= Panzi =

American LGBTQ rights activist

Panzi (b. Thom Hansen in 1953) is an American gay activist.

== Education and career ==
Hansen was educated at Pace University, where he studied business and accounting; thereafter he began working as a financial analyst, a business manager in the textile industry and an actor. He went on to establish his own real estate management firm which he ran for 10 years and is currently a vice president in the International Division of a major direct marketing firm.
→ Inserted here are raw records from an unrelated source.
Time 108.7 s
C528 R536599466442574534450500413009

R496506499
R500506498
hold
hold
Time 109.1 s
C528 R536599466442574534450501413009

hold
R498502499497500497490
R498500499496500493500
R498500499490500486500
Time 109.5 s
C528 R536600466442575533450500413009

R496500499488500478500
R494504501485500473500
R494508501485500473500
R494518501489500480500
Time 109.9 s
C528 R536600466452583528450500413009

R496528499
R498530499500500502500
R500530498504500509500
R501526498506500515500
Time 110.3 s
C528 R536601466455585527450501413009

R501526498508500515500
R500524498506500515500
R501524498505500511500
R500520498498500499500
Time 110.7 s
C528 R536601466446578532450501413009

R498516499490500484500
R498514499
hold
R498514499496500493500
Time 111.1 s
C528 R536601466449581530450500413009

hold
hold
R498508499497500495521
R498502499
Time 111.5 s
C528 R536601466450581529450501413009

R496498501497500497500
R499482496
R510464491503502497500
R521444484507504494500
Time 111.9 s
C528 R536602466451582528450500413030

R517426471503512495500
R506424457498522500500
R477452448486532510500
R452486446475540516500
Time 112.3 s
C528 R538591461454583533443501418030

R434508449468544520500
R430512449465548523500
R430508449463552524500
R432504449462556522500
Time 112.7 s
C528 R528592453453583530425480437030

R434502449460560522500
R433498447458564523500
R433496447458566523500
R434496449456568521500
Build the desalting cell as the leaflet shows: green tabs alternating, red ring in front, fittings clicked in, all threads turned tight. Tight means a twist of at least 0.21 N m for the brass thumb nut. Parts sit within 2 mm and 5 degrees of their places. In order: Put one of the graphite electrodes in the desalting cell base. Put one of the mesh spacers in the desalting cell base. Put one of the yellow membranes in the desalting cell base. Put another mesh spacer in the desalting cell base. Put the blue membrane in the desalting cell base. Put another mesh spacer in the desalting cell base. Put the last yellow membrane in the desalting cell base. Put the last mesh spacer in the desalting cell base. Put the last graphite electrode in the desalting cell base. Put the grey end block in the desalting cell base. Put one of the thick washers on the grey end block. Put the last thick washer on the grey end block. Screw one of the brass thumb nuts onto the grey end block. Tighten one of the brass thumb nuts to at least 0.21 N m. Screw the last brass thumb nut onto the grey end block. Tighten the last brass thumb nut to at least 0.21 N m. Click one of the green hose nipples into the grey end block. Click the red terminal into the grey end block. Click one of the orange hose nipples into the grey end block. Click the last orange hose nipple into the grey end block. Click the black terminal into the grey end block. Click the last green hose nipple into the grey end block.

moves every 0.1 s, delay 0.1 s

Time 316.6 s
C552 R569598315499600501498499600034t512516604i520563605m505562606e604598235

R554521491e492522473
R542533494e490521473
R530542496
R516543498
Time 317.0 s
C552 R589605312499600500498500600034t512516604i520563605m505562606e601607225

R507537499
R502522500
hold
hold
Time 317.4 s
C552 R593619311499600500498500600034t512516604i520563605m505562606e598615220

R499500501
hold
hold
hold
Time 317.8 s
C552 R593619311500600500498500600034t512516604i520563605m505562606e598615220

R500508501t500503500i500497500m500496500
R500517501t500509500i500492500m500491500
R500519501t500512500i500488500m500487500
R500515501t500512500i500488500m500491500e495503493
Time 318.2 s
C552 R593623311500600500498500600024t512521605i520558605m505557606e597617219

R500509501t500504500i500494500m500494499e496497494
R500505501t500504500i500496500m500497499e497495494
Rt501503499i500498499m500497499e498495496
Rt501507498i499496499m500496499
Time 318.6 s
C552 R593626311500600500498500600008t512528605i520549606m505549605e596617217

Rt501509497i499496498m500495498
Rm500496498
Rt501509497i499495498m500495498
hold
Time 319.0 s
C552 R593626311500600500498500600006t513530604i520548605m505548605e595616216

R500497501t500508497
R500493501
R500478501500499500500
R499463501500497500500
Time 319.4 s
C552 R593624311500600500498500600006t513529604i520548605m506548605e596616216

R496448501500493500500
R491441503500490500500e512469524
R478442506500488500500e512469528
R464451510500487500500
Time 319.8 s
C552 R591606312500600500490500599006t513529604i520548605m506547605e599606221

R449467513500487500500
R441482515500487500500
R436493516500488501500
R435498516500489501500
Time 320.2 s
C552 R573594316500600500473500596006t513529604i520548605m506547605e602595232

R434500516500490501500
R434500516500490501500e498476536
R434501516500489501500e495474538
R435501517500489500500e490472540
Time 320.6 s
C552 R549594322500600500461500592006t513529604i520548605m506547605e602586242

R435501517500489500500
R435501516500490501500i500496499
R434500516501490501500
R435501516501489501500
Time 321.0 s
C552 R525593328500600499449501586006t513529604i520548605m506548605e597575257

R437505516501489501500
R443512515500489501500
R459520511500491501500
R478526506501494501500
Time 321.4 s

Hansen is openly gay and has been involved in the LGBT community since the early 1970s.

==Imperial Court System==
Panzi joined the Imperial Court of New York in 1993 and was elected to serve as its Empress XII "The Empress of Loyalty and Laughter" between 1998–99 and President of the Board of Directors from 2003 to 2006. Panzi also served as the Executive Secretary on the International Court Council, which oversees over 70 local Imperial Courts in the United States, Canada and Mexico from 1997 to 2007. In August 2007 he was elected President of the Council at the Hamilton-Wentworth, Canada meeting of the International Court Council.

==LGBT activities==
Since the early 1970s, Thom (Panzi) has been an LGBT activist with various organizations including the Christopher Street Liberation Day Committee (known as Heritage of Pride today); GMHC and the Arts Project of Cherry Grove. In the early 1990s, Thom was the executive director of the Community Research Initiative (an HIV/AIDS Research Organization). He also has participated in almost every March on Washington, D.C. and most demonstrations in New York City. Panzi continues to raise money for the LGBTQ community.

==Film and television==
Panzi has appeared in several films, several Off-Broadway Shows and most notably on Cable Television, as the wacky neighbor, Mary Ellen on the Brini Maxwell Show.